Penelitian Yassin al-Syauk tahun 2008 dengan gagasan
pemunculan "Jam Makkah" menyebutkan bahwa wilayah Makkah merupakan
pusat poros bumi. Oleh karenanya, waktu Makkah merupakan patokan waktu
internasional yang tepat secara ilmiah, sehingga gagasan "Jam Makkah"
yang arah jarumnya bergerak ke kiri disesuaikan dengan gerakan orang-orang yang
melakukan thawaf yang disinyalir sejalan dengan fitrah perputaran gerakan
seluruh planet.
Atas dasar berbagai keuatamaan kedua kota tersebut, maka
sebagian ahli fikih mensyaratkan ihram dari Miqat setiap kali memasuki Kota
Makkah. Tindakan tersebut dilandasi oleh sikap penghormatan dan pemuliaan
terhadap Masjid Al-Haram. Tentu sikap tersebut merupakan tindakan mulia pada
tempat yang istimewa.
Namun yang perlu dipahami adalah bahwa syarat ihram tersebut
tidak bersifat mutlak karena di dalam hadis riwayat Imam Muslim diceritakan
bahwa Rasulullah SAW pernah memasuki Makkah dengan tanpa ihram.
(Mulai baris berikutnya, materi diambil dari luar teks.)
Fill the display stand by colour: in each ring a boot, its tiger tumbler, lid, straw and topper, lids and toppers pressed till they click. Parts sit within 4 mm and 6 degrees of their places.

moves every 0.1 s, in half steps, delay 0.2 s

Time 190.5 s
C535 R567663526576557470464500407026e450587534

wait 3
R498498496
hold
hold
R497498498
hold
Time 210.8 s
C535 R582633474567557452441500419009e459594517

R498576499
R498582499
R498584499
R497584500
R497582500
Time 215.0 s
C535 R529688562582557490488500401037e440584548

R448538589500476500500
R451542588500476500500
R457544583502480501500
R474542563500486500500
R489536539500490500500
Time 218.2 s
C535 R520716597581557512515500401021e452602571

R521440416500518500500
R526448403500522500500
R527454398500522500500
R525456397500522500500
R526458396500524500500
Terlebih lagi
tidak ada satu hadis pun apalagi ayat Alquran yang mensyaratkan ihram dari
miqat, kecuali bagi mereka yag hendak melakukan ibadah haji maupun umrah.
Dengan demikian pandangan mayoritas ulama fikih yang
membolehkan masuk Makkah tanpa ihram bagi yang tidak berniat haji maupun umrah
merupakan pandangan umum dan diikuti serta memberi kemudahan bagi semua pihak,
sebab banyak orang masuk Makkah untuk keperluan berdagang, menyopir,
mengantarkan kerabat, bekerja dan lain sebagainya.
Namun mereka yang masuk Makkah dengan ihram dari miqat
berarti memuliakan posisi Masjid Al-Haram dan tentunya berhak mendapat pahala
yang besar dari Allah SWT. Wallahu a'lam.